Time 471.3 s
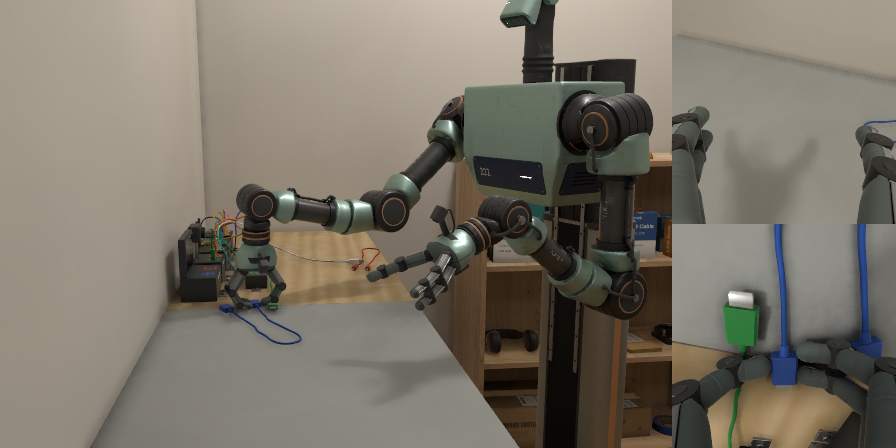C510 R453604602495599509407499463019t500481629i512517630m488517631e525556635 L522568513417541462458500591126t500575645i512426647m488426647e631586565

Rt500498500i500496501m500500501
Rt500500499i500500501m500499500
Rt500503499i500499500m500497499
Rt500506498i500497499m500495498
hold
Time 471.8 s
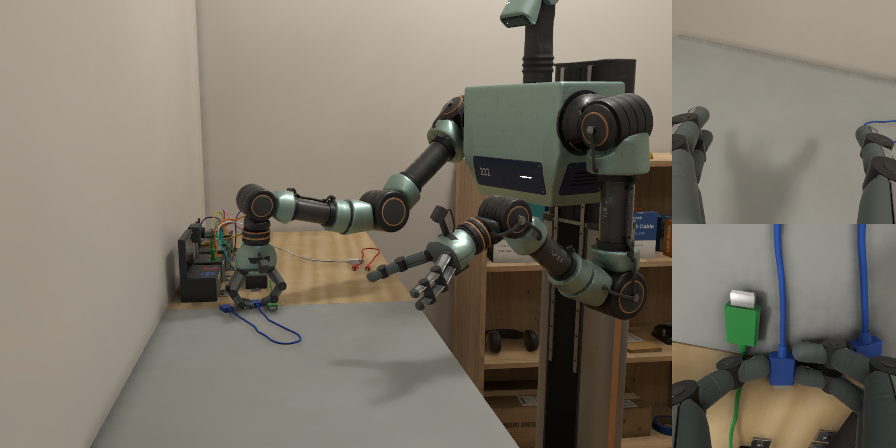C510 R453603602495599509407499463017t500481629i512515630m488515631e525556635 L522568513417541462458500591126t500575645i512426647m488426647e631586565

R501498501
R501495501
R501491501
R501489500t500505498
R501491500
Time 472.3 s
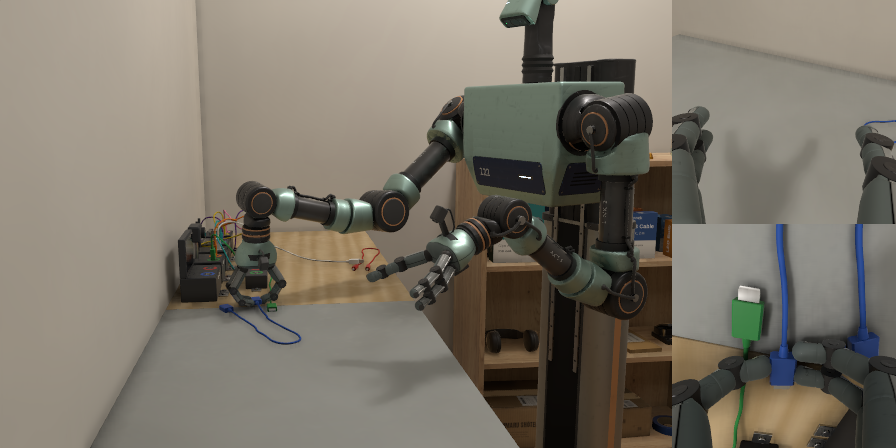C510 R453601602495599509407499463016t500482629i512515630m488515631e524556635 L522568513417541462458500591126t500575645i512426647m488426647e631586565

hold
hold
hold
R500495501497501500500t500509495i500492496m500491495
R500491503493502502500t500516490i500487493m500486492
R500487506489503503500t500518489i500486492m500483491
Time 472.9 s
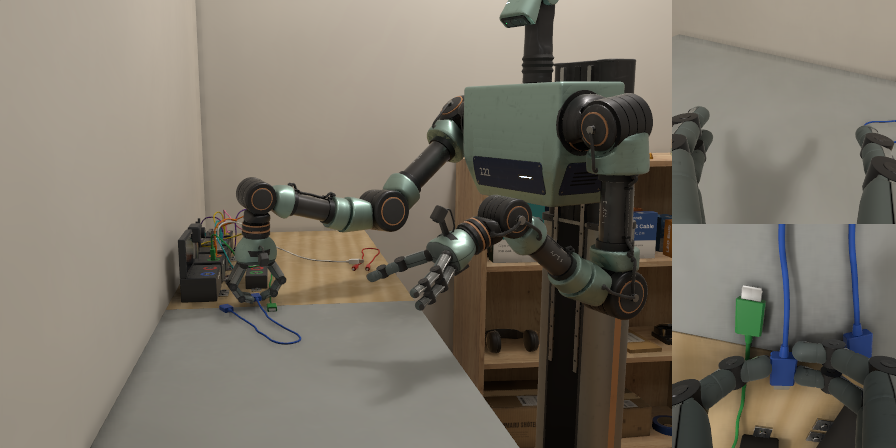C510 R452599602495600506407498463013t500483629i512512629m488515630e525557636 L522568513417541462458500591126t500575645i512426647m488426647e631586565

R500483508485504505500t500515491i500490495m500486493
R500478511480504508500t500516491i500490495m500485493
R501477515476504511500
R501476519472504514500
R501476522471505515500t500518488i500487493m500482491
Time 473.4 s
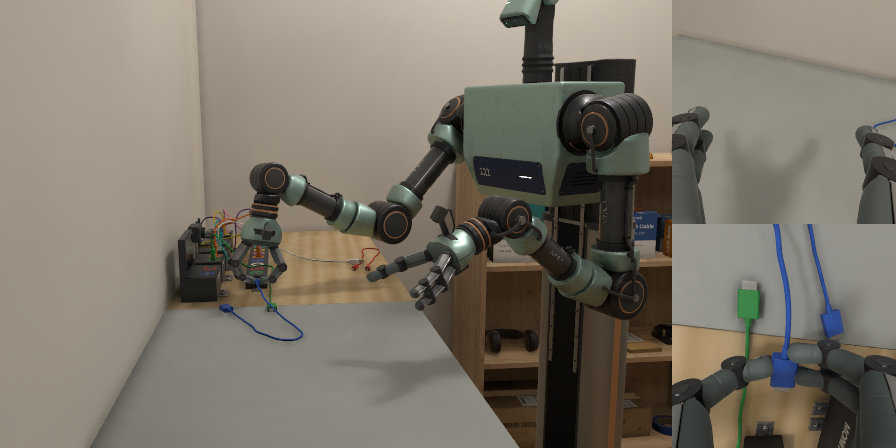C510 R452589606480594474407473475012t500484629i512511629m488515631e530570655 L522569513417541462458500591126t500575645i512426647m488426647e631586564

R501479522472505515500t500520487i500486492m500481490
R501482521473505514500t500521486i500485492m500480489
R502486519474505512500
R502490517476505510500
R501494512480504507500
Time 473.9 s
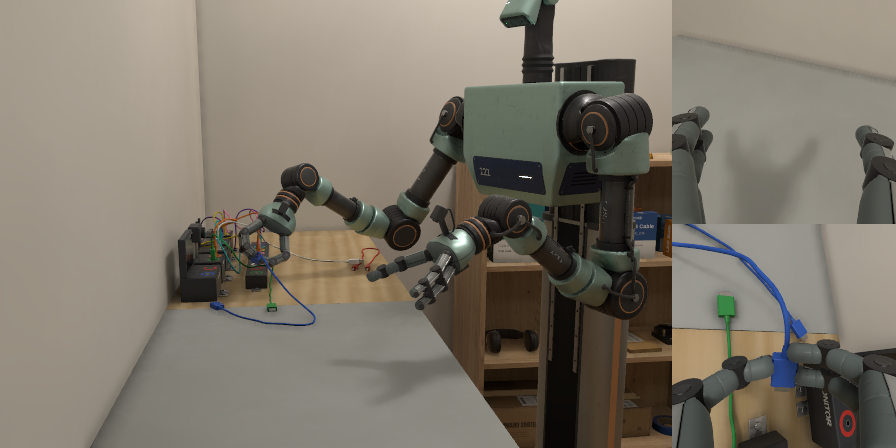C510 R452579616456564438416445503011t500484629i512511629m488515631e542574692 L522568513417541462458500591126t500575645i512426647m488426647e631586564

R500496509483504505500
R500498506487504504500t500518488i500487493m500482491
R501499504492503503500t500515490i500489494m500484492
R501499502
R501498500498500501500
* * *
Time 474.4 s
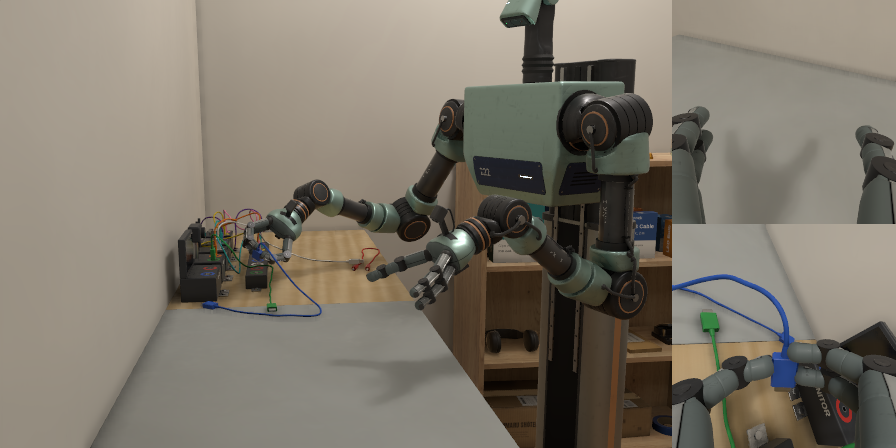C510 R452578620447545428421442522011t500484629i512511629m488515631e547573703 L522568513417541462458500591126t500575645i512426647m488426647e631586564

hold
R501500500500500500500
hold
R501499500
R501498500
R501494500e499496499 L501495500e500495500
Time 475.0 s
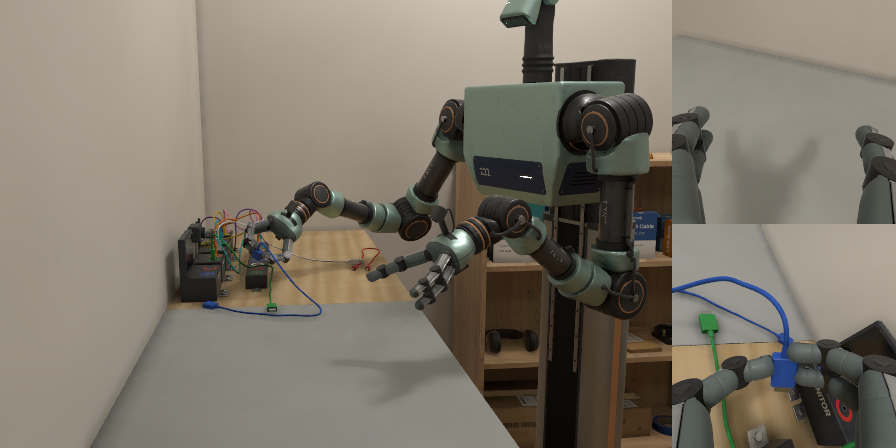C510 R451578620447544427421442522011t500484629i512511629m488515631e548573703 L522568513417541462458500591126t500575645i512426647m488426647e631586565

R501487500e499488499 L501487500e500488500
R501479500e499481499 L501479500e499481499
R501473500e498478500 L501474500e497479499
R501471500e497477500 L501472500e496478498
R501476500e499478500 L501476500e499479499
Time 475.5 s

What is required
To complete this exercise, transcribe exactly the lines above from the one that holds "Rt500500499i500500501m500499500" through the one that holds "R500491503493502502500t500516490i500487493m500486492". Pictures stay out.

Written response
Rt500500499i500500501m500499500
Rt500503499i500499500m500497499
Rt500506498i500497499m500495498
hold
Time 471.8 s
C510 R453603602495599509407499463017t500481629i512515630m488515631e525556635 L522568513417541462458500591126t500575645i512426647m488426647e631586565

R501498501
R501495501
R501491501
R501489500t500505498
R501491500
Time 472.3 s
C510 R453601602495599509407499463016t500482629i512515630m488515631e524556635 L522568513417541462458500591126t500575645i512426647m488426647e631586565

hold
hold
hold
R500495501497501500500t500509495i500492496m500491495
R500491503493502502500t500516490i500487493m500486492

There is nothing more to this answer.